Critics bash ministers’ gifts

Foreign Minister Jonas Gahr Støre has suddenly found himself at the center of controversy, after reports emerged that he and government colleagues have accepted sometimes expensive gifts from their foreign counterparts. Debate over whether that’s appropriate may lead to stricter rules.

Foreign Minister Jonas Gahr Støre (left) meeting with Afghanistan's president Hamid Karzai earlier this year. PHOTO: Utenriksdepartementet

Støre’s involvement in the gift controversy marks the first time he’s personally been the target of public criticism, and it’s “knocked him off his pedestal,” according to newspaper commentators. He quickly confirmed receipt of the gifts, which included carpets from Afghanistan President Hamid Karzai, and even told newspaper VG on Friday that he may not have paid enough tax on them to Norwegian authorities.

Støre had been open about the gifts as required by government regulation, and even listed their value as extra income on his tax return, meaning he personally paid tax to Norway on them. But it’s the personal acceptance of gifts received in connection with official duties that’s riled the critics.

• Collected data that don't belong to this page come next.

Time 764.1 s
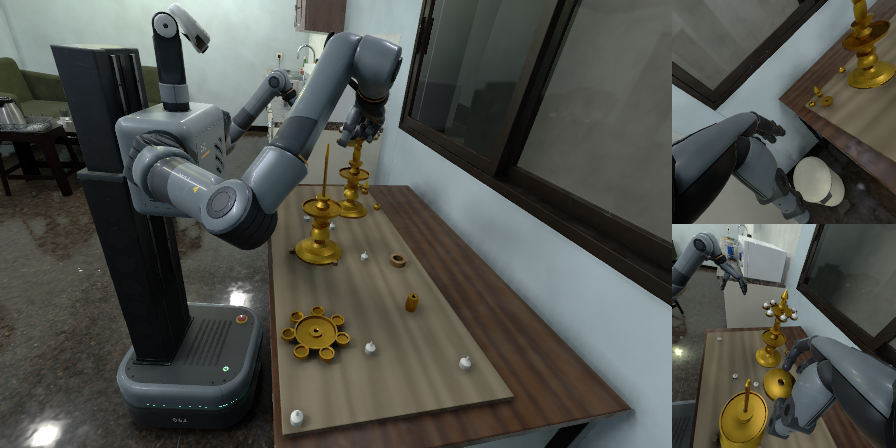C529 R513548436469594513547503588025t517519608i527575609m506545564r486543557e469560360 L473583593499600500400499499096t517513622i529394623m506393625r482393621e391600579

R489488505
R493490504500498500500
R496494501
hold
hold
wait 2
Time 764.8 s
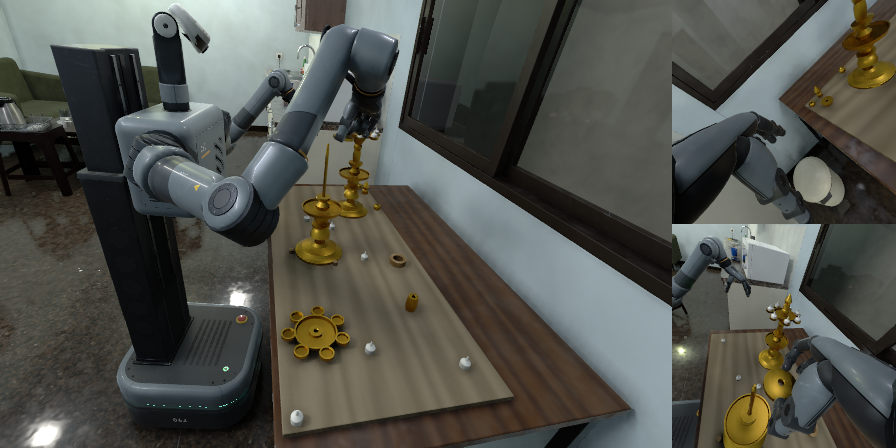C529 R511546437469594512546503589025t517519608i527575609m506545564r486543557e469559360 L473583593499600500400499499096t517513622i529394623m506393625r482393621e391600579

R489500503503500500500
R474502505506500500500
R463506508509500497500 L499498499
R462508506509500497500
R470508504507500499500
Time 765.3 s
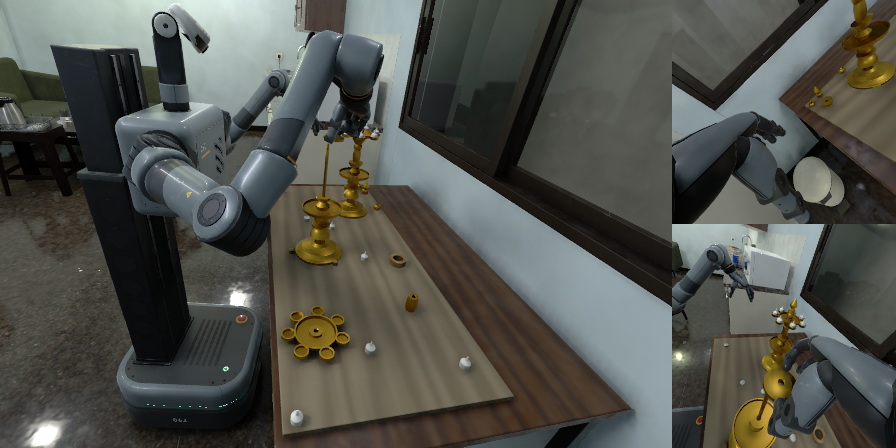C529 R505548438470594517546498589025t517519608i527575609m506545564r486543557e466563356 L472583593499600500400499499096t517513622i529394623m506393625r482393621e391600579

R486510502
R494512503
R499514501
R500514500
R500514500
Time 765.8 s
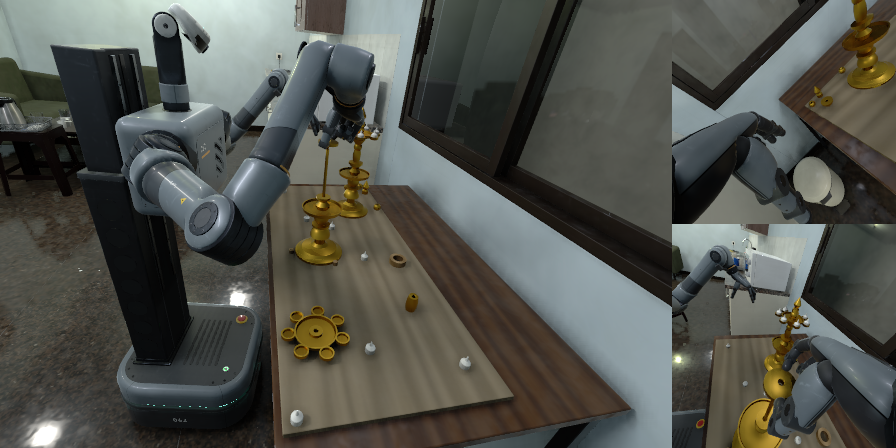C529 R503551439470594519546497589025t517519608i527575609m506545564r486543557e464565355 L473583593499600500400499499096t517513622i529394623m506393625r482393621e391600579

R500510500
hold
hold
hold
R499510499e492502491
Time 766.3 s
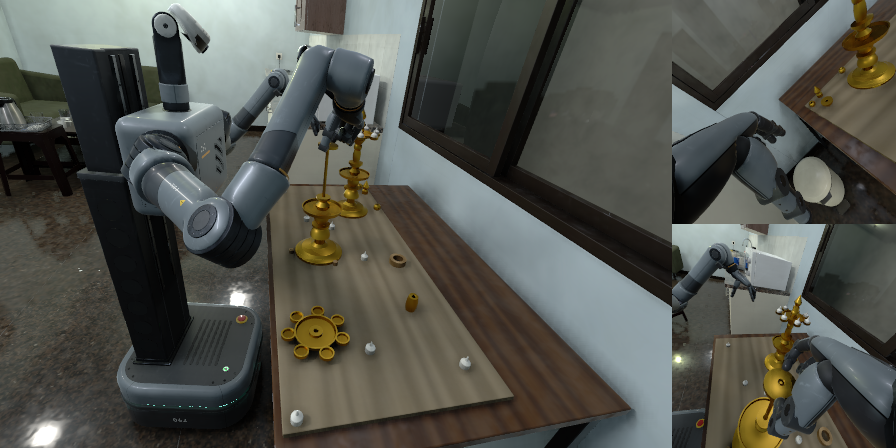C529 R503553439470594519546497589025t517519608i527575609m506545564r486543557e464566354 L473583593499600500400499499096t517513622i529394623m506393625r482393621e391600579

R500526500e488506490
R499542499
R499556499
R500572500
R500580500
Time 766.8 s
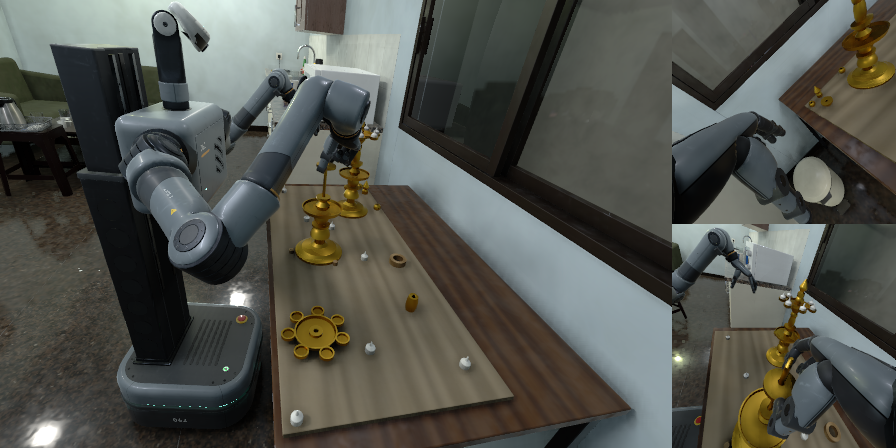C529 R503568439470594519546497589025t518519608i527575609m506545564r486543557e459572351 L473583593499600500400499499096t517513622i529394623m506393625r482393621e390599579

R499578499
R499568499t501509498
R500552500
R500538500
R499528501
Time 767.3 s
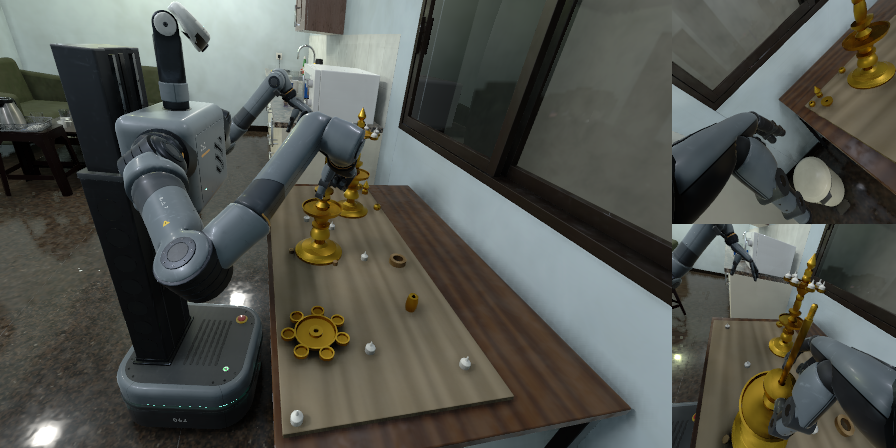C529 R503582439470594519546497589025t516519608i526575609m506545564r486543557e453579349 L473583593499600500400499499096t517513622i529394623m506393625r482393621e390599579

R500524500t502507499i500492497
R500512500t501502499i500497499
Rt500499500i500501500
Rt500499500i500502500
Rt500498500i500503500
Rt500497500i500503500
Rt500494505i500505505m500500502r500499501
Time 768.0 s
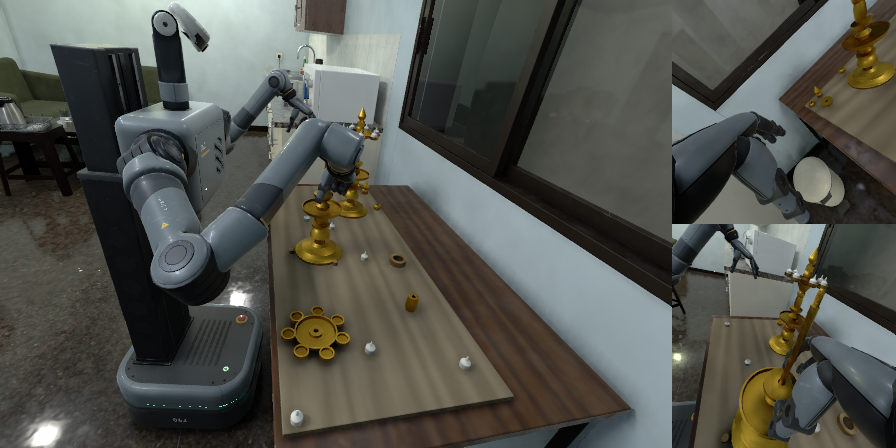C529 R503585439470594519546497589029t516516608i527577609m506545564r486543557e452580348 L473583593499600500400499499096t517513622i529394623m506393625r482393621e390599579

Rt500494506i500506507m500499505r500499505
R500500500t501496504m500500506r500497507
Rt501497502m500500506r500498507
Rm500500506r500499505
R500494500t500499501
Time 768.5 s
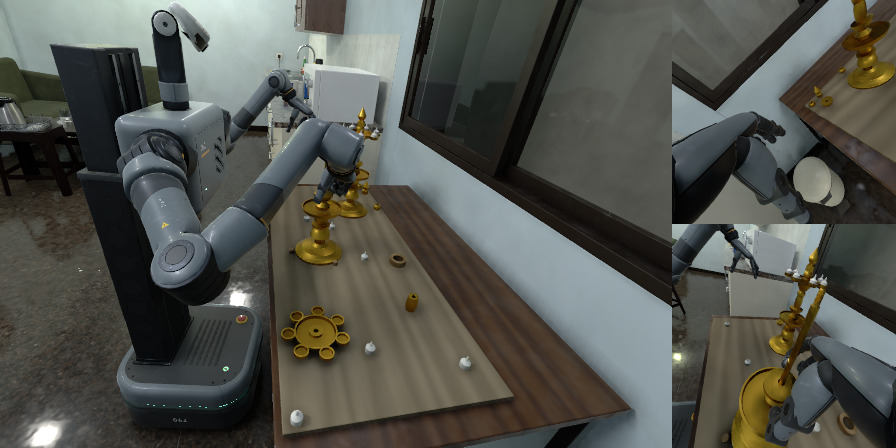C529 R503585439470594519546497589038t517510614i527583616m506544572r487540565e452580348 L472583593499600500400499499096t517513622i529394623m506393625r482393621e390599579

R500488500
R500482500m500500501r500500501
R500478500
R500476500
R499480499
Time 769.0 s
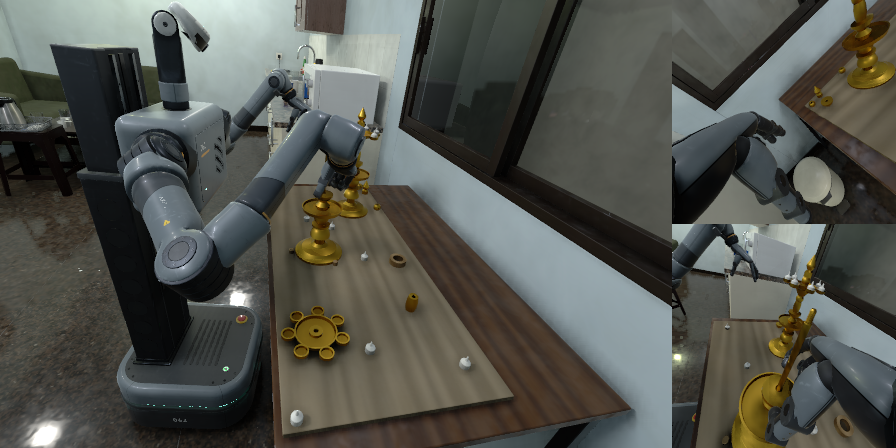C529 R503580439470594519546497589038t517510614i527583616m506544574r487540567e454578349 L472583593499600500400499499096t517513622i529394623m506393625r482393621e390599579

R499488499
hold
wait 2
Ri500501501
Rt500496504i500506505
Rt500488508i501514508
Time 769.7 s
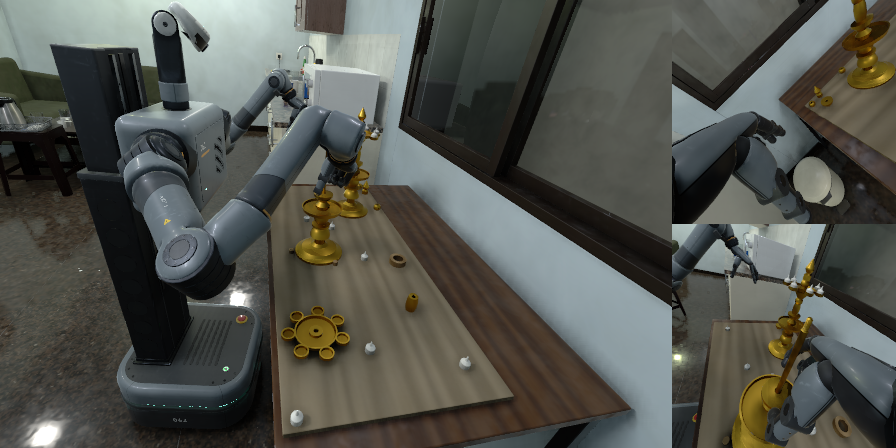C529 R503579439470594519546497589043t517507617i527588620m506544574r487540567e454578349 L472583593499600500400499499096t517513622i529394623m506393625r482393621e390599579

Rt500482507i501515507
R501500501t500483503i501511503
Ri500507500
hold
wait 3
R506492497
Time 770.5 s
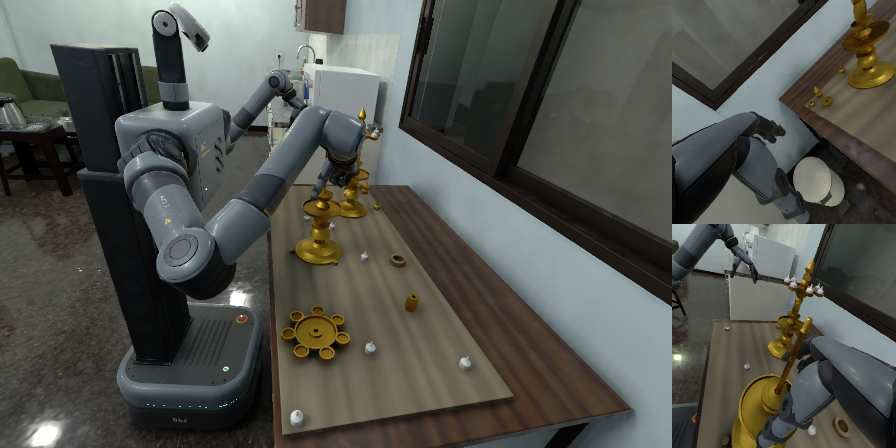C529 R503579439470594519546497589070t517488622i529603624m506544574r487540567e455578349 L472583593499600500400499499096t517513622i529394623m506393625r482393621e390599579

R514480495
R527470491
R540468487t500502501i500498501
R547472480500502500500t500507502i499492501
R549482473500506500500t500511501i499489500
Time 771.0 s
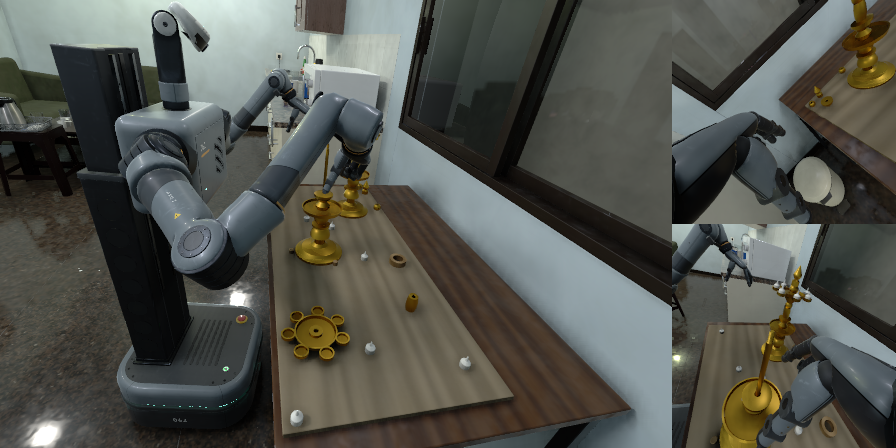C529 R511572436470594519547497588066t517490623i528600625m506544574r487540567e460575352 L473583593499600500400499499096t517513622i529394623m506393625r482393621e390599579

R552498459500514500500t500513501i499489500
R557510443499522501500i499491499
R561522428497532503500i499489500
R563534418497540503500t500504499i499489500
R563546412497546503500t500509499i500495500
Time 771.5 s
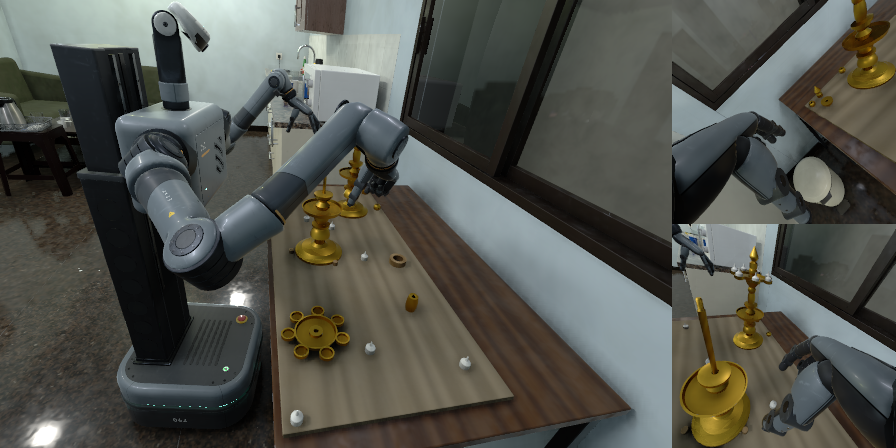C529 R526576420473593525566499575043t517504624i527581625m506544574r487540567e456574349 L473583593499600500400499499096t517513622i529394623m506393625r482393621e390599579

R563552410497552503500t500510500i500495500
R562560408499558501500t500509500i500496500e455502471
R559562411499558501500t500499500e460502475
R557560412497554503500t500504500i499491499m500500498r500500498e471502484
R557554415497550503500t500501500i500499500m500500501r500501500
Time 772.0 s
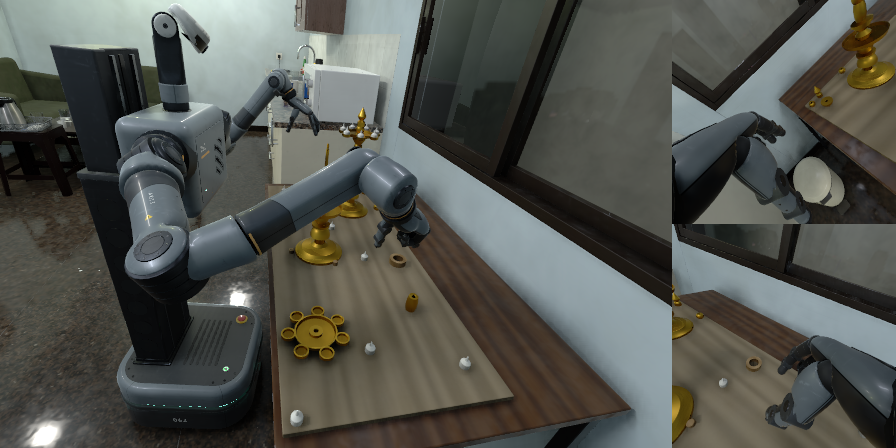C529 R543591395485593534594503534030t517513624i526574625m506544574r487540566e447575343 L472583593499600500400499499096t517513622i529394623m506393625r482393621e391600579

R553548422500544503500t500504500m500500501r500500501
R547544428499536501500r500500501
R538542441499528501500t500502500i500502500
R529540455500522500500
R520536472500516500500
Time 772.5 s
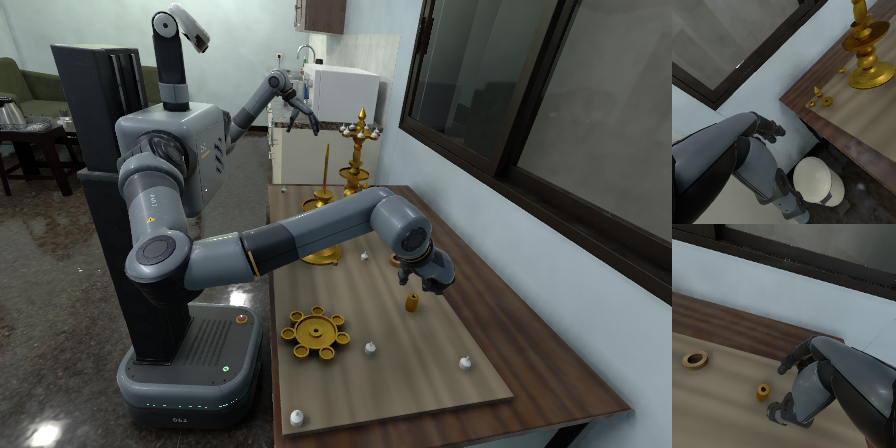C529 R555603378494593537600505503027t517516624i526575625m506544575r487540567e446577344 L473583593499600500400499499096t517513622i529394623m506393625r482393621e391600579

Anne-Grethe Strøm-Erichsen is also in the spotlight for having accepted gifts when she was defense minister. PHOTO: regjeringen.no

It was VG that broke the story about the carpets Støre has been given (five, worth an estimated NOK 20,000, or USD 3,000) and a watch given to his government colleague from the Labour Party, Anne-Grete Strøm-Erichsen, when she was Norway’s defense minister. The watch came from her Swiss counterpart, and is valued at NOK 7,375. VG reported that all told, Strøm-Erichsen has accepted gifts worth a total of NOK 55,000 (about USD 9,000).

Prime Minister Jens Stoltenberg also has been given a carpet, and he had it appraised, reported it on his tax return and paid income tax on it,  as did Støre and Strøm-Erichsen.

Government bureaucrats in Norway aren’t allowed to accept gifts, to prevent bribery, but government ministers are exempted from the ban. They can, according to rules set by Parliament in 2000, accept personal gifts as long as they’re publicly declared.

“They (the ministers) have followed the rules,” says Karl Eirik Schjøtt-Pedersen of the prime minister’s office. He’s also from the Labour Party and defends his colleagues.

“In Afghanistan, there’s a long tradition of giving carpets as gifts,” Schjøtt-Pedersen told newspaper Aftenposten. “And it’s polite to accept them.”

He conceded that such gifts generally are turned over to the ministry’s offices, “but in some cases, they go into the recipients’ private ownership.” And Støre, Strøm-Erichsen and Stoltenberg followed the rules in that case as well, by reporting them on their tax forms.

“If those rules change, the ministers will follow them,” claimed Schjøtt-Pedersen.

Given the public criticism, it’s likely the rules will change. “We’ll review the regulations here,” he said. In Sweden, for example, any gifts given to government ministers are required to be turned over to the state.